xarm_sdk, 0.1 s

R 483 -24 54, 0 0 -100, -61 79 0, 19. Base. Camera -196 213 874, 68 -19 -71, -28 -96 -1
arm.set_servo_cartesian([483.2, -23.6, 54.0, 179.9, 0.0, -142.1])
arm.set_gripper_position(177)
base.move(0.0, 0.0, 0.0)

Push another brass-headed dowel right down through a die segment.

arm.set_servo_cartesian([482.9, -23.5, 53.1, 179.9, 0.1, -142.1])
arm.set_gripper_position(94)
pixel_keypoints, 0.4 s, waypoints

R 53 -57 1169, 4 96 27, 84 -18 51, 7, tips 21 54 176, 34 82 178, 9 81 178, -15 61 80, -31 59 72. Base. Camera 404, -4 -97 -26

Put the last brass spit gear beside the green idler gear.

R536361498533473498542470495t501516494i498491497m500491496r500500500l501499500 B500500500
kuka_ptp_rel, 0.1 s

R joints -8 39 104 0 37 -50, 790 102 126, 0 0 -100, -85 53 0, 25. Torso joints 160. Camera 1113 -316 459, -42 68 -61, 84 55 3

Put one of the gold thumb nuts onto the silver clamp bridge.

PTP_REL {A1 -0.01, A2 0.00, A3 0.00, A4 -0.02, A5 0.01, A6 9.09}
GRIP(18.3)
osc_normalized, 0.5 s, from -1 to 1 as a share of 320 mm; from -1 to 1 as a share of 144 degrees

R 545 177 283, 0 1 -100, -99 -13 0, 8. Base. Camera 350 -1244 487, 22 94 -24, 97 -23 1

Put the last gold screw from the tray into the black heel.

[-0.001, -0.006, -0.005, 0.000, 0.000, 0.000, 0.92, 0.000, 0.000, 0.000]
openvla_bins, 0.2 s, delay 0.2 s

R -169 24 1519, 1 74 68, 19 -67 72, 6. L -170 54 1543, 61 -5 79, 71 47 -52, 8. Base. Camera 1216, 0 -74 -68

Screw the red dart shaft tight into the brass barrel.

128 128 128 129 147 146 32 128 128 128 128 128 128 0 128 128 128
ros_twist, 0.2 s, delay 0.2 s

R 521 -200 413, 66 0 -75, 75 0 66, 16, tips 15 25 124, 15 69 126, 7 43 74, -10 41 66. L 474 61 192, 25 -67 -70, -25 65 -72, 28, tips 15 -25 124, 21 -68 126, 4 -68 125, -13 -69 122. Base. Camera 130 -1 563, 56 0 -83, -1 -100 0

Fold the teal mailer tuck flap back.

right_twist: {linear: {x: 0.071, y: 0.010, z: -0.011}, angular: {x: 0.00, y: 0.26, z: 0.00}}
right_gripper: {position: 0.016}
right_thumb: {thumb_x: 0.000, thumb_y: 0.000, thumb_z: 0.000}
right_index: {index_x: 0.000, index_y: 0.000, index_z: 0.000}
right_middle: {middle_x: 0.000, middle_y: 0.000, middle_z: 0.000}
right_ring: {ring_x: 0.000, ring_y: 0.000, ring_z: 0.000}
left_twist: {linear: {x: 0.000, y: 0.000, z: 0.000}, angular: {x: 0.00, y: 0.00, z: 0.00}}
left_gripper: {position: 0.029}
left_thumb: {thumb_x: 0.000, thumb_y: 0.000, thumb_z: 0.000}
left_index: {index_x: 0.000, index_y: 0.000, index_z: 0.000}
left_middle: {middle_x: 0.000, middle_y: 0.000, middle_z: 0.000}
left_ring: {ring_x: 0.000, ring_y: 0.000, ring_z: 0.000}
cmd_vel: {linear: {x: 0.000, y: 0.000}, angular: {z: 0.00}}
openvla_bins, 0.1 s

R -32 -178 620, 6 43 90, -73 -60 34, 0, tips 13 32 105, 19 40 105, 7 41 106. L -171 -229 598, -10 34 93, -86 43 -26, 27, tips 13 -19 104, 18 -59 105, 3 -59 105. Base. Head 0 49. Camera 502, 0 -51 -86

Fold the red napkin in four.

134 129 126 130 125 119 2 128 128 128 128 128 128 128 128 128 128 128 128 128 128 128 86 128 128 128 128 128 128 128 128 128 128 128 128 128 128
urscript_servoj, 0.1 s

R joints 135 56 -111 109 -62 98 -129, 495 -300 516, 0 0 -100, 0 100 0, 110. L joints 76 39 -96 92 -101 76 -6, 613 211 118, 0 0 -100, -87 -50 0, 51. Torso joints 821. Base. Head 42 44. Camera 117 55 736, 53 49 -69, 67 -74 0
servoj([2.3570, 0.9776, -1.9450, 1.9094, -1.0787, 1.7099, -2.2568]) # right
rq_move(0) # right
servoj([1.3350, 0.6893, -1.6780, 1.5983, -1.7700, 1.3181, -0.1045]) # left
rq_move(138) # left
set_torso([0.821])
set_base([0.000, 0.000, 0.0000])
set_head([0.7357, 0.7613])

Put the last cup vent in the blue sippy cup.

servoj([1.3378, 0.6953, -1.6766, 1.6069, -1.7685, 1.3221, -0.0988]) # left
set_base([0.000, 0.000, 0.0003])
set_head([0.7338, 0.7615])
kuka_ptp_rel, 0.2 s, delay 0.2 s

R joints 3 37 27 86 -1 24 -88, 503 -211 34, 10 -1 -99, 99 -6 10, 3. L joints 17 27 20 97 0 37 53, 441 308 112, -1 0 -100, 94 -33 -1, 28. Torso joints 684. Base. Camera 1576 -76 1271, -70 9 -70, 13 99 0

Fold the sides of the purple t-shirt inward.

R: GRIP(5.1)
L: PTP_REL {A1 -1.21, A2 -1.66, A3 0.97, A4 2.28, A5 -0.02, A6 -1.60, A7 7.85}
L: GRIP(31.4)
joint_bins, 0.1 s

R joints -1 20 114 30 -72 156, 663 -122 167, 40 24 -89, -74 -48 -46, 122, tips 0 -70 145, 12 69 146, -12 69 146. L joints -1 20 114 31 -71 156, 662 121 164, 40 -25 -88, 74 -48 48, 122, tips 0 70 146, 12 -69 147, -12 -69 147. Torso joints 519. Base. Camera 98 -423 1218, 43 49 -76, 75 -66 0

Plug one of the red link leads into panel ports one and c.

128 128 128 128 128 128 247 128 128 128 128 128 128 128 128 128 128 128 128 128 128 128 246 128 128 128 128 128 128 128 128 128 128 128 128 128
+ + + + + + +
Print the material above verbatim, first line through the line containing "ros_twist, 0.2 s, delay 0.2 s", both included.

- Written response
xarm_sdk, 0.1 s

R 483 -24 54, 0 0 -100, -61 79 0, 19. Base. Camera -196 213 874, 68 -19 -71, -28 -96 -1
arm.set_servo_cartesian([483.2, -23.6, 54.0, 179.9, 0.0, -142.1])
arm.set_gripper_position(177)
base.move(0.0, 0.0, 0.0)

Push another brass-headed dowel right down through a die segment.

arm.set_servo_cartesian([482.9, -23.5, 53.1, 179.9, 0.1, -142.1])
arm.set_gripper_position(94)
pixel_keypoints, 0.4 s, waypoints

R 53 -57 1169, 4 96 27, 84 -18 51, 7, tips 21 54 176, 34 82 178, 9 81 178, -15 61 80, -31 59 72. Base. Camera 404, -4 -97 -26

Put the last brass spit gear beside the green idler gear.

R536361498533473498542470495t501516494i498491497m500491496r500500500l501499500 B500500500
kuka_ptp_rel, 0.1 s

R joints -8 39 104 0 37 -50, 790 102 126, 0 0 -100, -85 53 0, 25. Torso joints 160. Camera 1113 -316 459, -42 68 -61, 84 55 3

Put one of the gold thumb nuts onto the silver clamp bridge.

PTP_REL {A1 -0.01, A2 0.00, A3 0.00, A4 -0.02, A5 0.01, A6 9.09}
GRIP(18.3)
osc_normalized, 0.5 s, from -1 to 1 as a share of 320 mm; from -1 to 1 as a share of 144 degrees

R 545 177 283, 0 1 -100, -99 -13 0, 8. Base. Camera 350 -1244 487, 22 94 -24, 97 -23 1

Put the last gold screw from the tray into the black heel.

[-0.001, -0.006, -0.005, 0.000, 0.000, 0.000, 0.92, 0.000, 0.000, 0.000]
openvla_bins, 0.2 s, delay 0.2 s

R -169 24 1519, 1 74 68, 19 -67 72, 6. L -170 54 1543, 61 -5 79, 71 47 -52, 8. Base. Camera 1216, 0 -74 -68

Screw the red dart shaft tight into the brass barrel.

128 128 128 129 147 146 32 128 128 128 128 128 128 0 128 128 128
ros_twist, 0.2 s, delay 0.2 s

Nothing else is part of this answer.